FRESNO, Calif. (CN) - A group that runs food pantries and youth centers in California's most economically challenged and crime-ridden cities cannot solicit donations from shoppers going in and out of stores in a shopping mall, a state appeals court ruled Tuesday.

Donahue Schriber Realty Group, which owns the Fig Garden Village shopping center in Fresno, sued Nu Creation Outreach and its program director after the group refused to stop soliciting for donations at the storefronts of several of the mall's 60 retailers.

In 2013, a trial court ruled that Nu Creation - which had been registered as a nonprofit but is currently listed as "suspended" on the California Department of Justice website - could not stand outside stores to solicit donations. The court did not bar the group from the property entirely, however, and restricted their solicitation to the mall's designated public forum area.

Nu Creation and program director Damone Daniel appealed the injunction to the Fifth Appellate District, arguing that the mall's owners had allowed other groups to conduct fundraisers in the same areas where they had set up shop.
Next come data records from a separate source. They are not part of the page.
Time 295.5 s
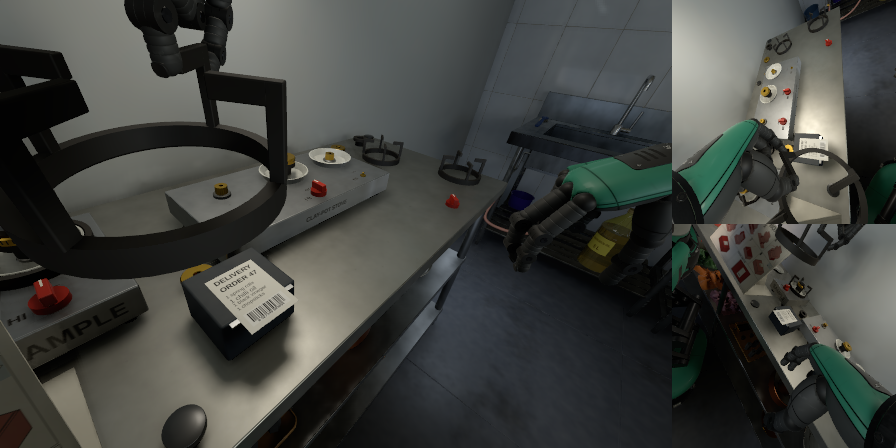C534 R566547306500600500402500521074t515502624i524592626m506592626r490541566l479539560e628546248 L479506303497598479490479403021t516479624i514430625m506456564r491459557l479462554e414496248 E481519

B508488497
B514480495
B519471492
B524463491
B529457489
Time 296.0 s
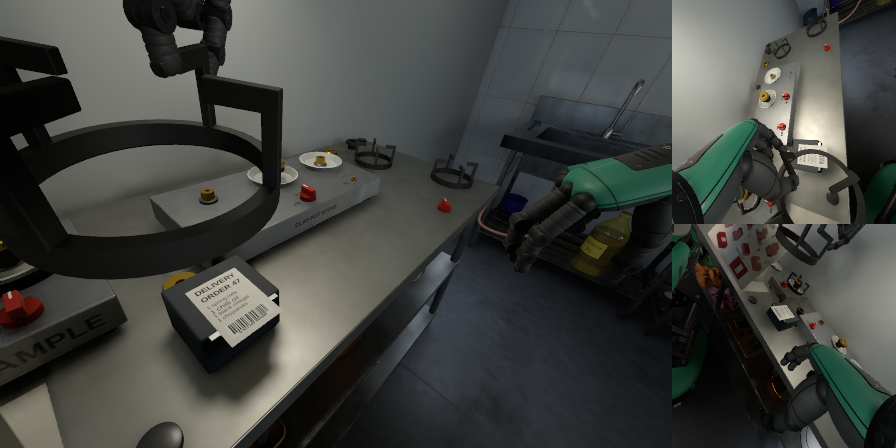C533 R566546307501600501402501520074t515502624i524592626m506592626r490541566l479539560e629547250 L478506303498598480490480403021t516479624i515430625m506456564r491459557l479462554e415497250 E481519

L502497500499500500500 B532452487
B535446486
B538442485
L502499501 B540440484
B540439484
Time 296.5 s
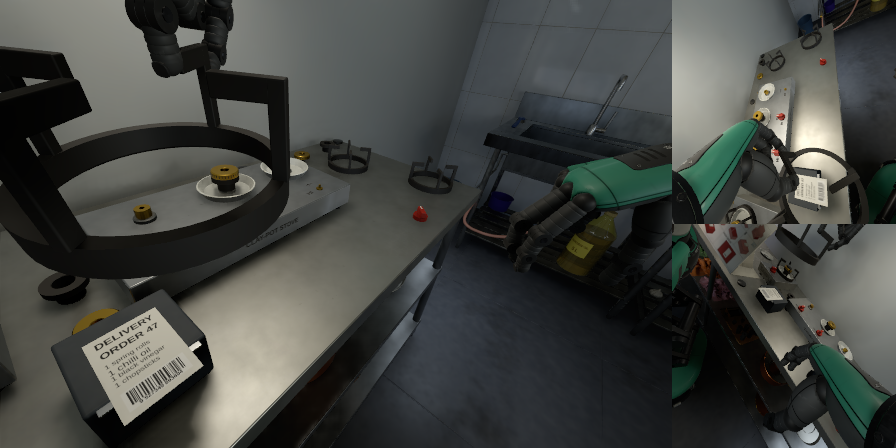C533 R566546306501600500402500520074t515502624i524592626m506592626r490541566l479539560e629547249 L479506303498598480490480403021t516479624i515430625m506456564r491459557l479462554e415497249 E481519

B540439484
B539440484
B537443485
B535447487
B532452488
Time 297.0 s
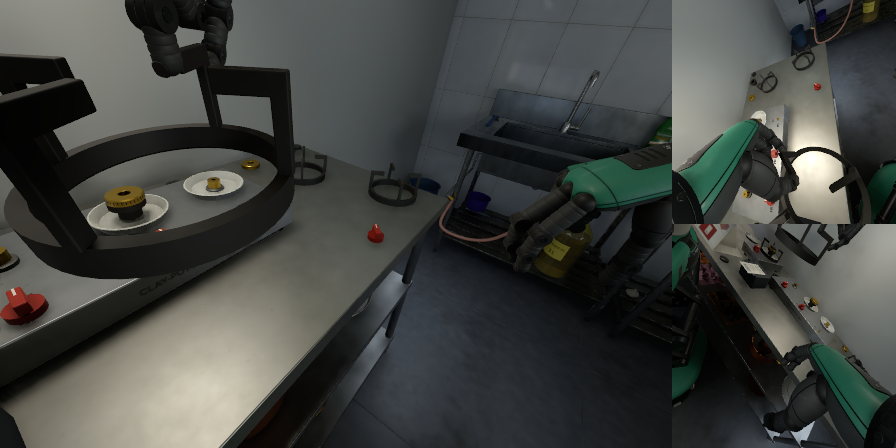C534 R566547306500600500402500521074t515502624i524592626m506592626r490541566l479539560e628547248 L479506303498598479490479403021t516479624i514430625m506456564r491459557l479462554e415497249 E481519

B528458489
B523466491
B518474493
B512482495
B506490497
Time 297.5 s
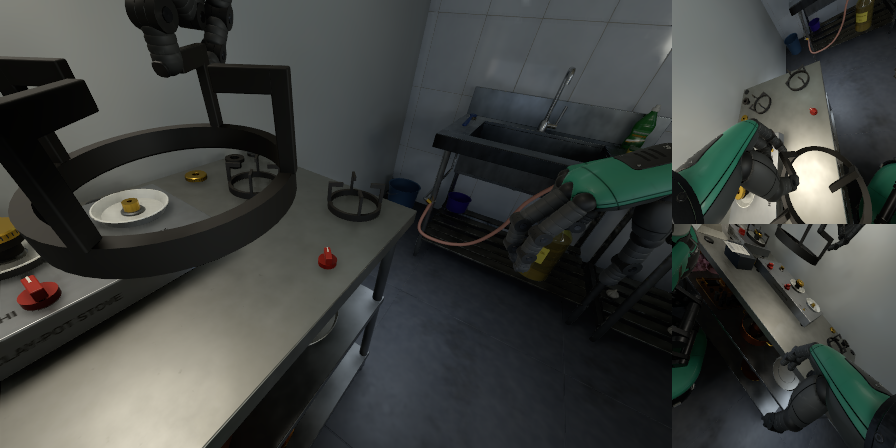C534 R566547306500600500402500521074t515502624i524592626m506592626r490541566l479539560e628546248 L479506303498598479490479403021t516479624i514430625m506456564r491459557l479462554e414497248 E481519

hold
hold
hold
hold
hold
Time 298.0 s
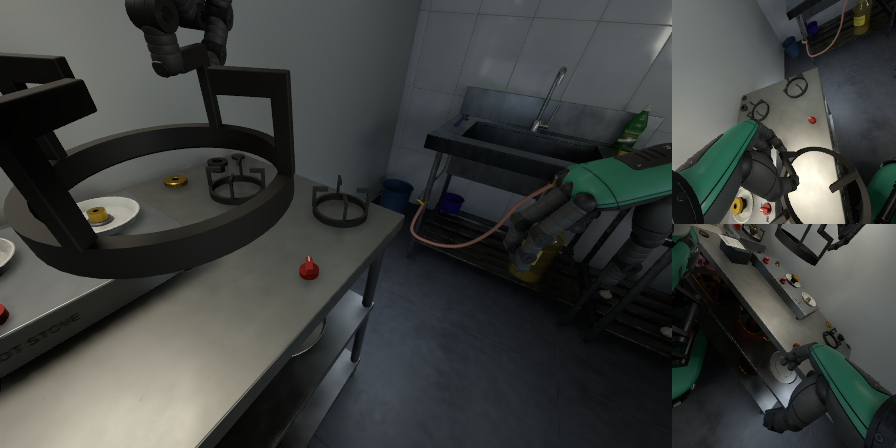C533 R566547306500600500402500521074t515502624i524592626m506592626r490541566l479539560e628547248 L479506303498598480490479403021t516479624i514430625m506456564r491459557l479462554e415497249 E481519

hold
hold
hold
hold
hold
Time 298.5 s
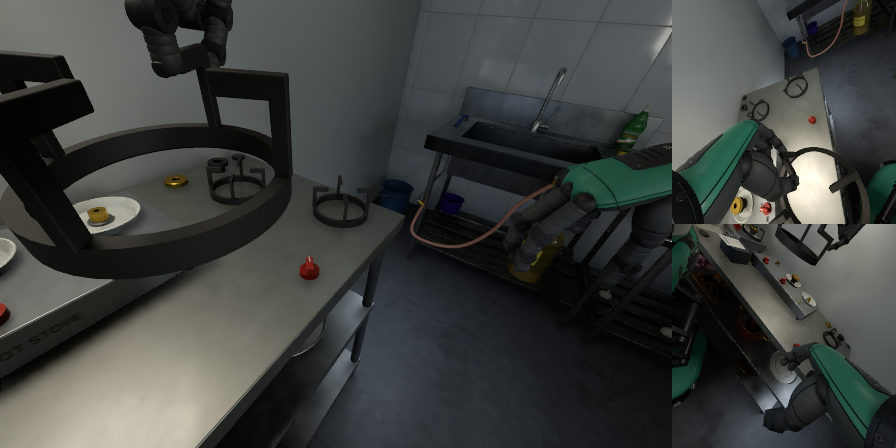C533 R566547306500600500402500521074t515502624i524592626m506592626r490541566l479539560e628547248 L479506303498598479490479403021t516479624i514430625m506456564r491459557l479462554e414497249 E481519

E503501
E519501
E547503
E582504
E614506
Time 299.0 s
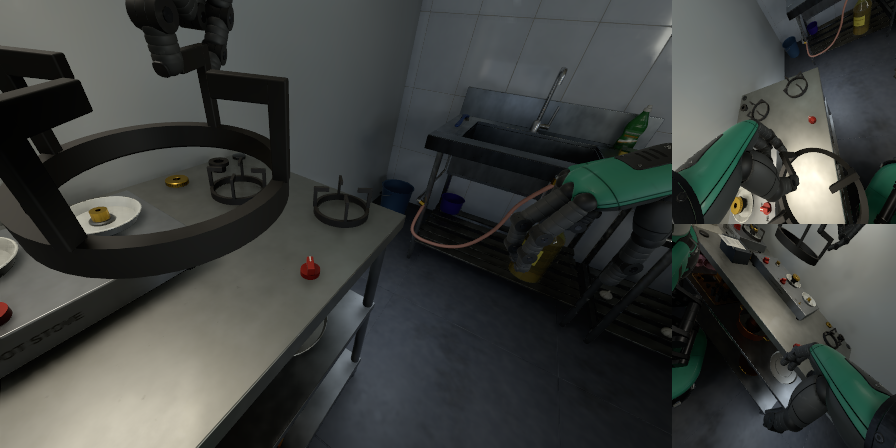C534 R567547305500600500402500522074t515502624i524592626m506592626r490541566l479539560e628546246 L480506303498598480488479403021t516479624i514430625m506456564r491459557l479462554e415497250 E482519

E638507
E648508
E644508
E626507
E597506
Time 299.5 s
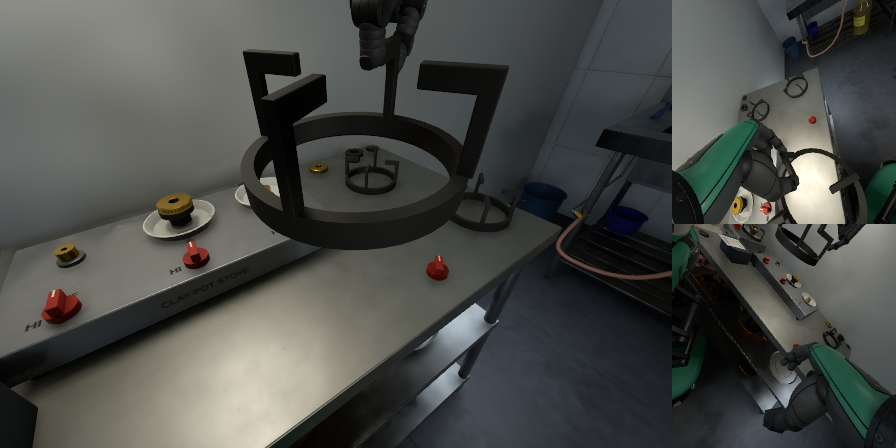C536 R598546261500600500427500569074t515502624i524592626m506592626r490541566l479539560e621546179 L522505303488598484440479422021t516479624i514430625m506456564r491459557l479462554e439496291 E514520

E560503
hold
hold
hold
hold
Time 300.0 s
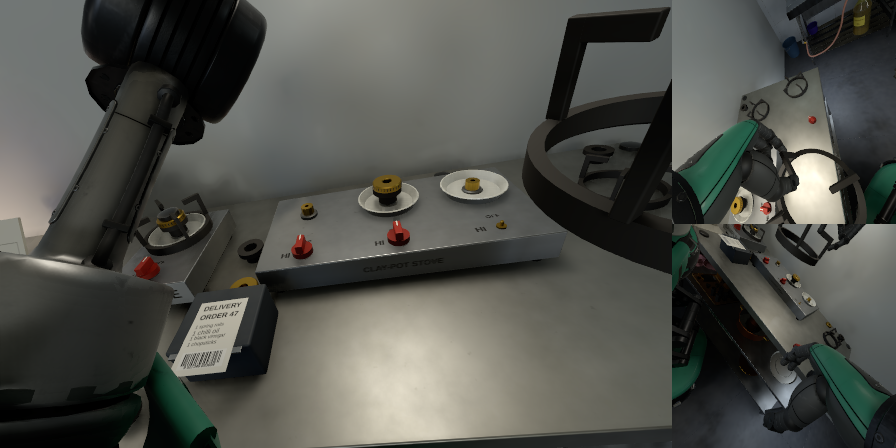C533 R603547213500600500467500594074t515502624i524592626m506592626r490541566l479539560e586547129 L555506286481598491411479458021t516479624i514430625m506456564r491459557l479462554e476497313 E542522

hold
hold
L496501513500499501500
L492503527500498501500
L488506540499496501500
The group also claimed that since there were benches and seating areas where they were collecting donations, they were in a "public forum" that allowed for free-speech activities.

But after noting procedural problems with the appeal - Daniel represented the Nu Creation corporation in pro per and is not an attorney, and failed to make his declarations under penalty of perjury as required - the three-judge appellate panel concluded the trial court made the right call in barring the group's fundraising activities at storefronts.

"Even if we were to consider the unsupported factual assertions made by Daniel, we would reach the same conclusion," Judge Brad Hill wrote for the panel. "We find no error in the trial court's conclusion that the sidewalk and apron areas in which the solicitors conducted their solicitation activities were not public forum areas in which plaintiff was obliged to permit members of the community to exercise their liberty of speech rights under the California Constitution."

The appeals court also accepted the mall owners' contention that allowing solicitation at storefronts would irreparably damage its reputation with shoppers.

"One declaration plaintiff submitted stated it was familiar with customer shopping habits, and customers choose to shop at a particular location based on custom and habit; when customers change their shopping habits to avoid disruptions, they often do not return to the original location," Hill wrote. "The declarant opined that 'a shopping center's success depends on customer goodwill and a desire to return to the same location out of habit and loyalty. The disruptive solicitation activity of Nu Creation solicitors harms the shopping center's relationship with its tenants and customers and erodes customer goodwill.' Thus, substantial evidence supports the trial court's conclusion that plaintiff adequately demonstrated a potential loss of customer goodwill."

Daniel has already filed a petition for review with the California Supreme Court, although a hearing date has not yet been set.

The appeals court's ruling comes four years after mega-retailer Target successfully lobbied to bar Nu Creation from fundraising in front of its store in Bakersfield, Calif.